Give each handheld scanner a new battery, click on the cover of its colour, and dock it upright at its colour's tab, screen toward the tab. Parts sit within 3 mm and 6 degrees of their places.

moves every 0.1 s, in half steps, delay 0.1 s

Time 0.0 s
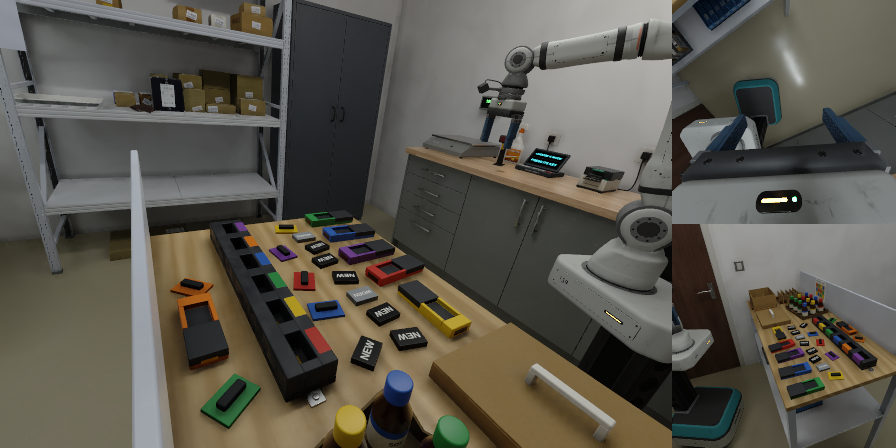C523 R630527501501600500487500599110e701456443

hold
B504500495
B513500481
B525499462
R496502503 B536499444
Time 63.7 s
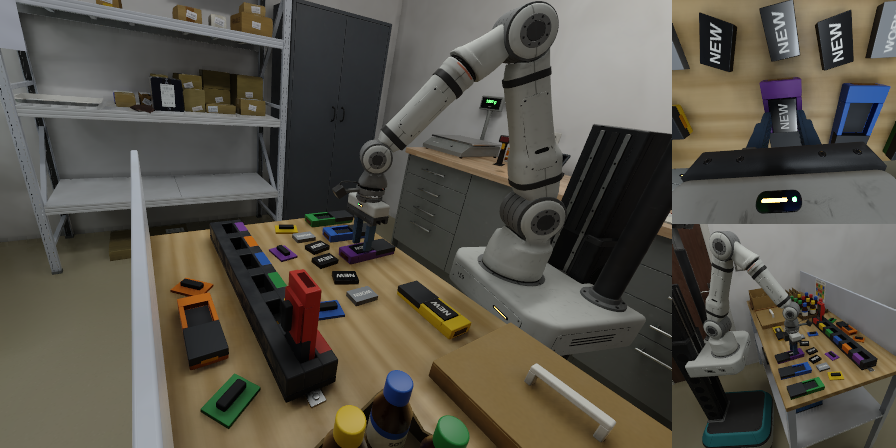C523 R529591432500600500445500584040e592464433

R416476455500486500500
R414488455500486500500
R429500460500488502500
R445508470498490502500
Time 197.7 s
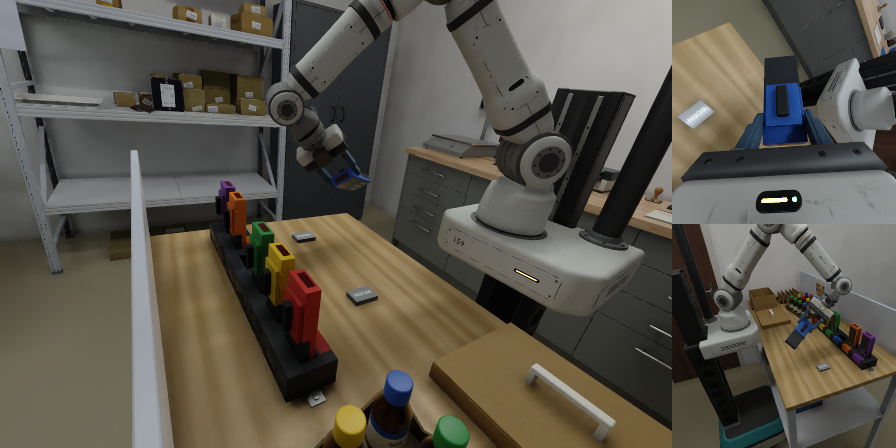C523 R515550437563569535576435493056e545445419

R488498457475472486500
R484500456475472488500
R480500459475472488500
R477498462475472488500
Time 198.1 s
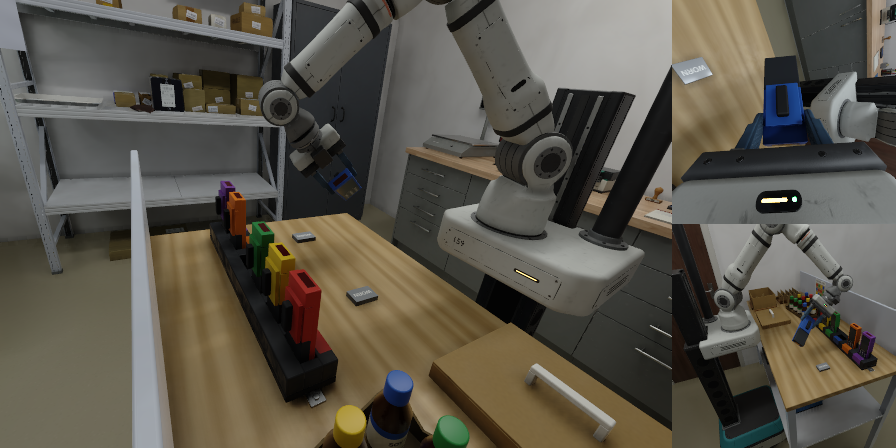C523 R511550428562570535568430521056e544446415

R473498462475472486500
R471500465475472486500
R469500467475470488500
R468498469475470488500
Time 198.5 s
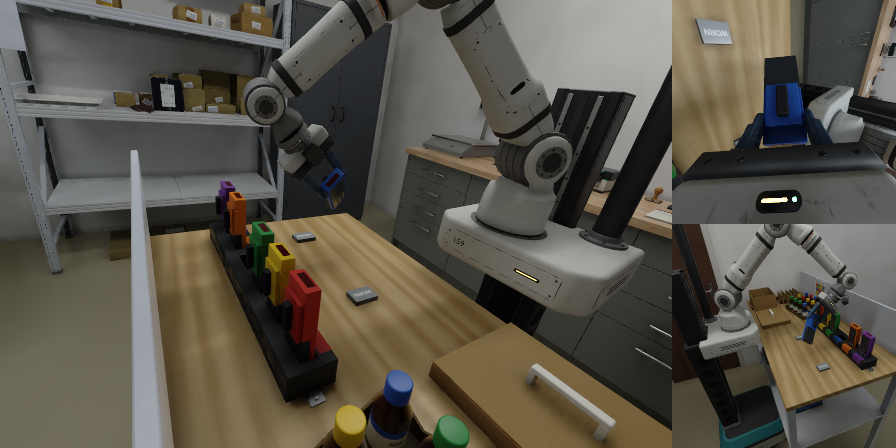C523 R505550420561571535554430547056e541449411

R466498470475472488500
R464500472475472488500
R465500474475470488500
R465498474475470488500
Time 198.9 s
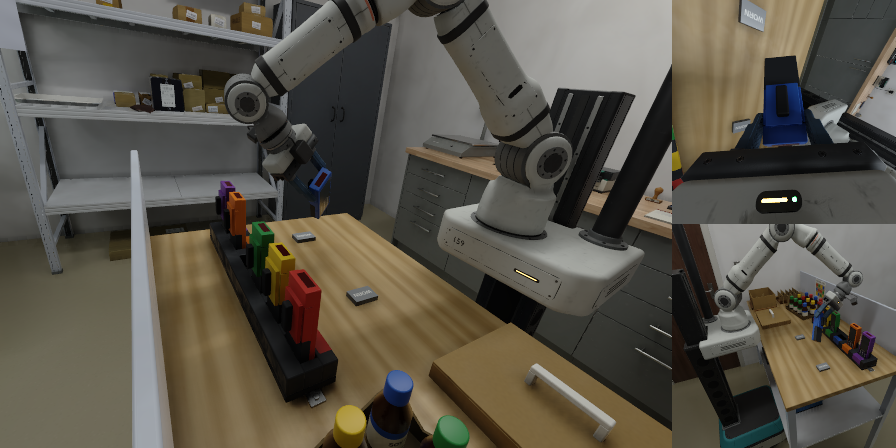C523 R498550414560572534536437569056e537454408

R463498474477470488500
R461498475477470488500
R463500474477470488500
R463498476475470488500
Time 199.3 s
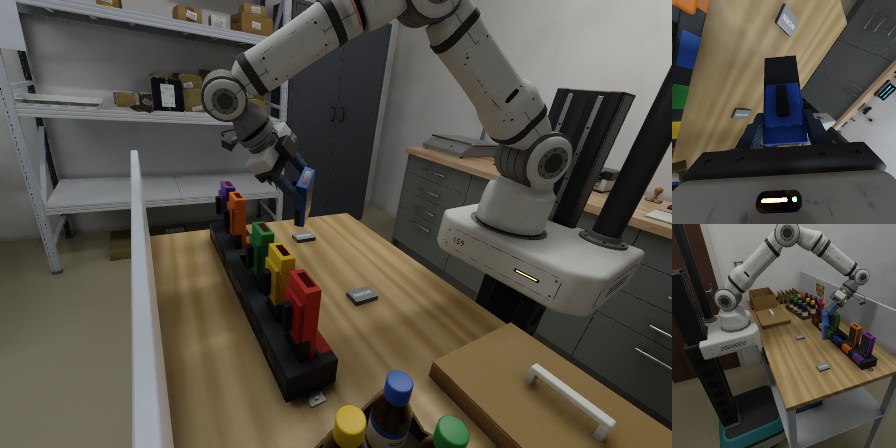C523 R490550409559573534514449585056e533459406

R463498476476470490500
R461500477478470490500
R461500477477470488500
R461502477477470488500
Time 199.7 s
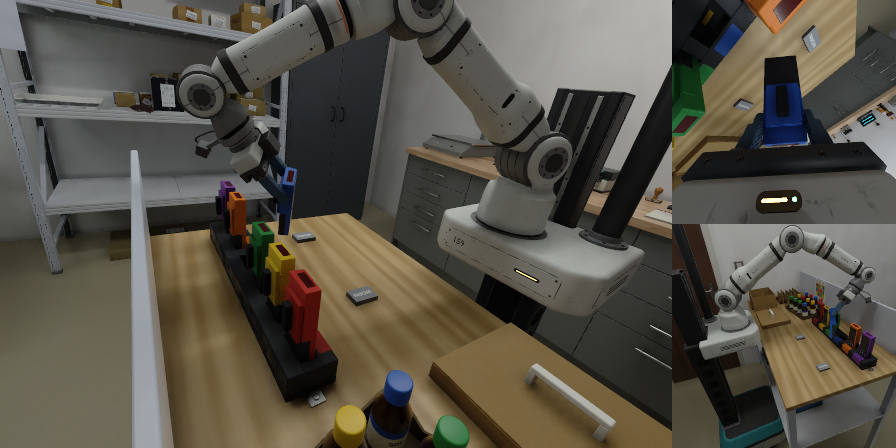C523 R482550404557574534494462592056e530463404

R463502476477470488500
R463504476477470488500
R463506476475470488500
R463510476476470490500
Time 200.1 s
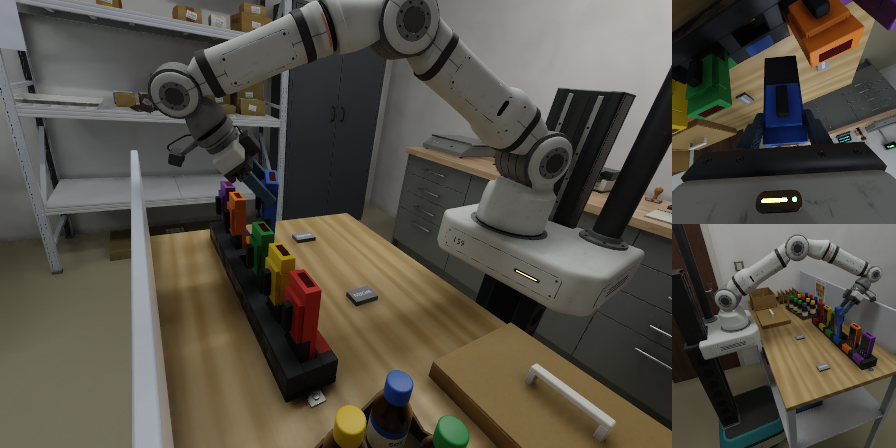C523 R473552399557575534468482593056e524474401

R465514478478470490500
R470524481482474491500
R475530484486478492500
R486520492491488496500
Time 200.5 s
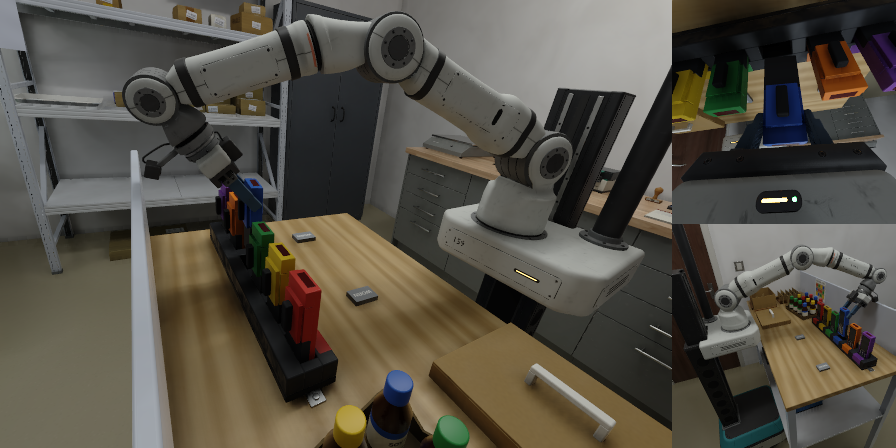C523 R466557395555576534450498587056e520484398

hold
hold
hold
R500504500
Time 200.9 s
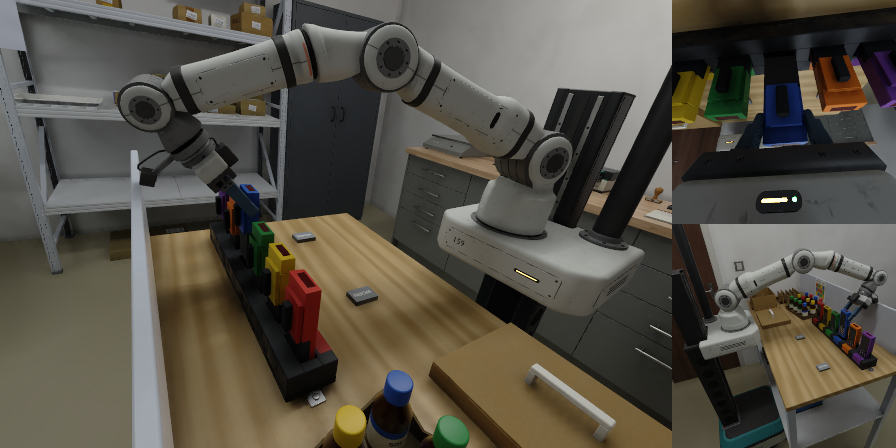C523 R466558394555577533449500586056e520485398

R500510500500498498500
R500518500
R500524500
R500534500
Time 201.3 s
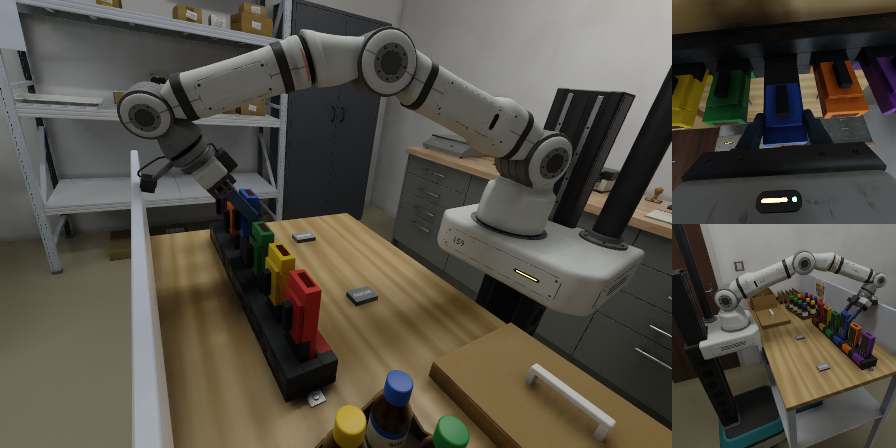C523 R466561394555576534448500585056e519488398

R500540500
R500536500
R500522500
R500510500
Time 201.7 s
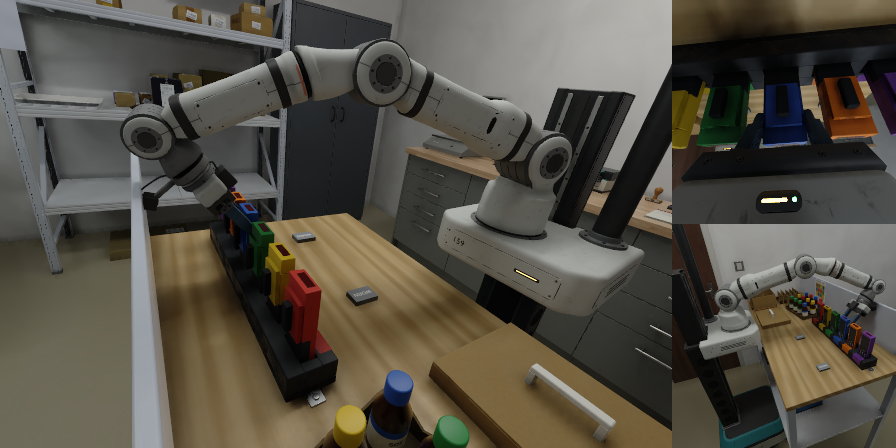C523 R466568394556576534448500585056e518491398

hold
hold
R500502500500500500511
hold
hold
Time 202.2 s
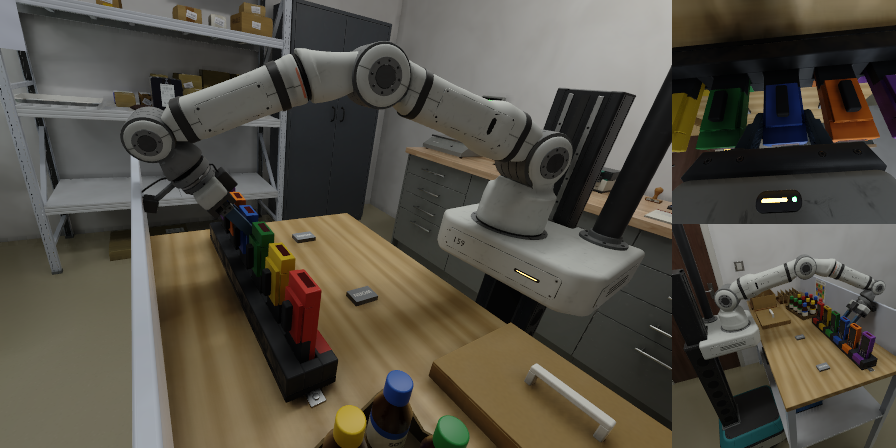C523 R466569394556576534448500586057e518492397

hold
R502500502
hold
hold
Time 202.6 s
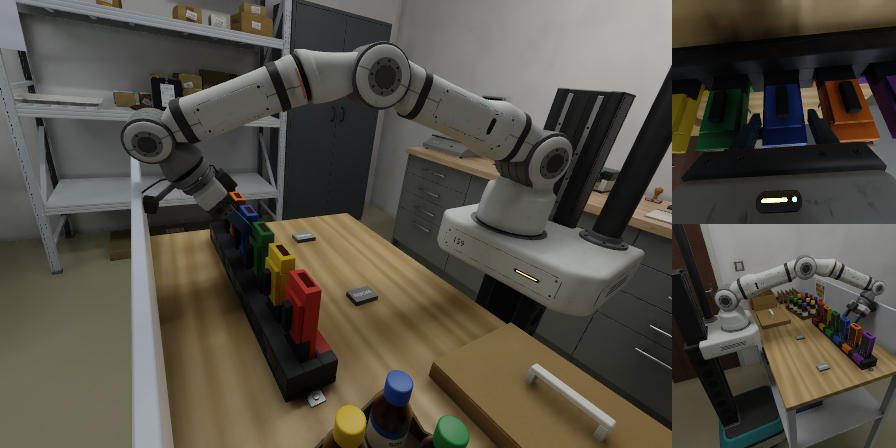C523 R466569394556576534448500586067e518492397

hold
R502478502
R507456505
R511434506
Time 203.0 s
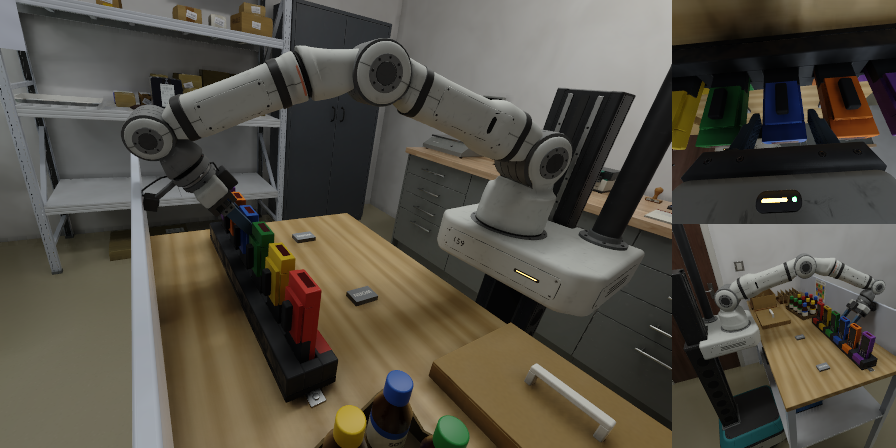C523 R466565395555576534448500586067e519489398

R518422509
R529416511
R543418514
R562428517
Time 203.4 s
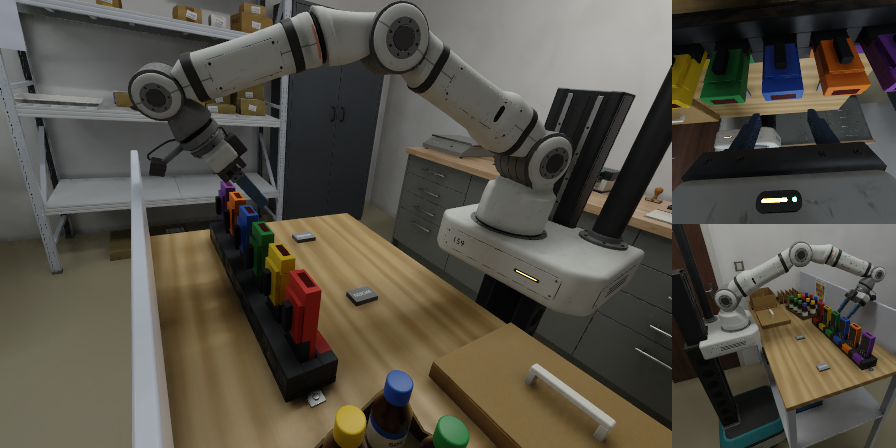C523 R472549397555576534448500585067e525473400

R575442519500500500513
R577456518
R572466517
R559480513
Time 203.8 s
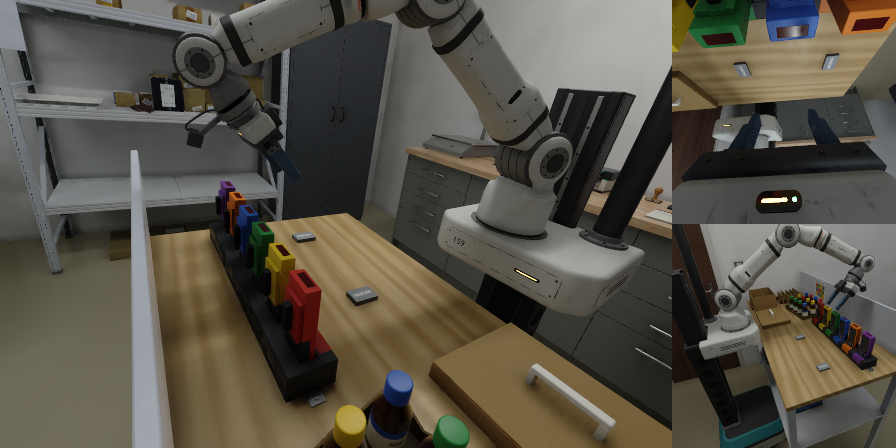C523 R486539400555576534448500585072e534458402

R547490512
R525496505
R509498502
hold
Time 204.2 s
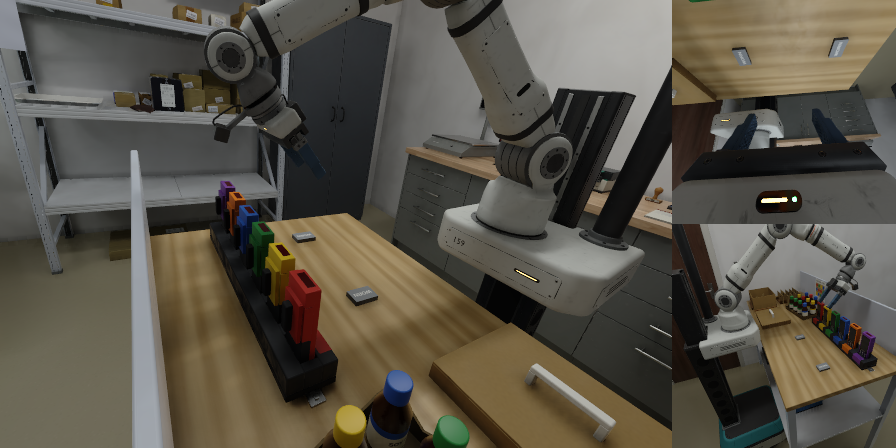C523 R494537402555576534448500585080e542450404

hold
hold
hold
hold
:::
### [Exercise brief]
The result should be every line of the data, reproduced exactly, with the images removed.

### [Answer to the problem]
Give each handheld scanner a new battery, click on the cover of its colour, and dock it upright at its colour's tab, screen toward the tab. Parts sit within 3 mm and 6 degrees of their places.

moves every 0.1 s, in half steps, delay 0.1 s

Time 0.0 s
C523 R630527501501600500487500599110e701456443

hold
B504500495
B513500481
B525499462
R496502503 B536499444
Time 63.7 s
C523 R529591432500600500445500584040e592464433

R416476455500486500500
R414488455500486500500
R429500460500488502500
R445508470498490502500
Time 197.7 s
C523 R515550437563569535576435493056e545445419

R488498457475472486500
R484500456475472488500
R480500459475472488500
R477498462475472488500
Time 198.1 s
C523 R511550428562570535568430521056e544446415

R473498462475472486500
R471500465475472486500
R469500467475470488500
R468498469475470488500
Time 198.5 s
C523 R505550420561571535554430547056e541449411

R466498470475472488500
R464500472475472488500
R465500474475470488500
R465498474475470488500
Time 198.9 s
C523 R498550414560572534536437569056e537454408

R463498474477470488500
R461498475477470488500
R463500474477470488500
R463498476475470488500
Time 199.3 s
C523 R490550409559573534514449585056e533459406

R463498476476470490500
R461500477478470490500
R461500477477470488500
R461502477477470488500
Time 199.7 s
C523 R482550404557574534494462592056e530463404

R463502476477470488500
R463504476477470488500
R463506476475470488500
R463510476476470490500
Time 200.1 s
C523 R473552399557575534468482593056e524474401

R465514478478470490500
R470524481482474491500
R475530484486478492500
R486520492491488496500
Time 200.5 s
C523 R466557395555576534450498587056e520484398

hold
hold
hold
R500504500
Time 200.9 s
C523 R466558394555577533449500586056e520485398

R500510500500498498500
R500518500
R500524500
R500534500
Time 201.3 s
C523 R466561394555576534448500585056e519488398

R500540500
R500536500
R500522500
R500510500
Time 201.7 s
C523 R466568394556576534448500585056e518491398

hold
hold
R500502500500500500511
hold
hold
Time 202.2 s
C523 R466569394556576534448500586057e518492397

hold
R502500502
hold
hold
Time 202.6 s
C523 R466569394556576534448500586067e518492397

hold
R502478502
R507456505
R511434506
Time 203.0 s
C523 R466565395555576534448500586067e519489398

R518422509
R529416511
R543418514
R562428517
Time 203.4 s
C523 R472549397555576534448500585067e525473400

R575442519500500500513
R577456518
R572466517
R559480513
Time 203.8 s
C523 R486539400555576534448500585072e534458402

R547490512
R525496505
R509498502
hold
Time 204.2 s
C523 R494537402555576534448500585080e542450404

hold
hold
hold
hold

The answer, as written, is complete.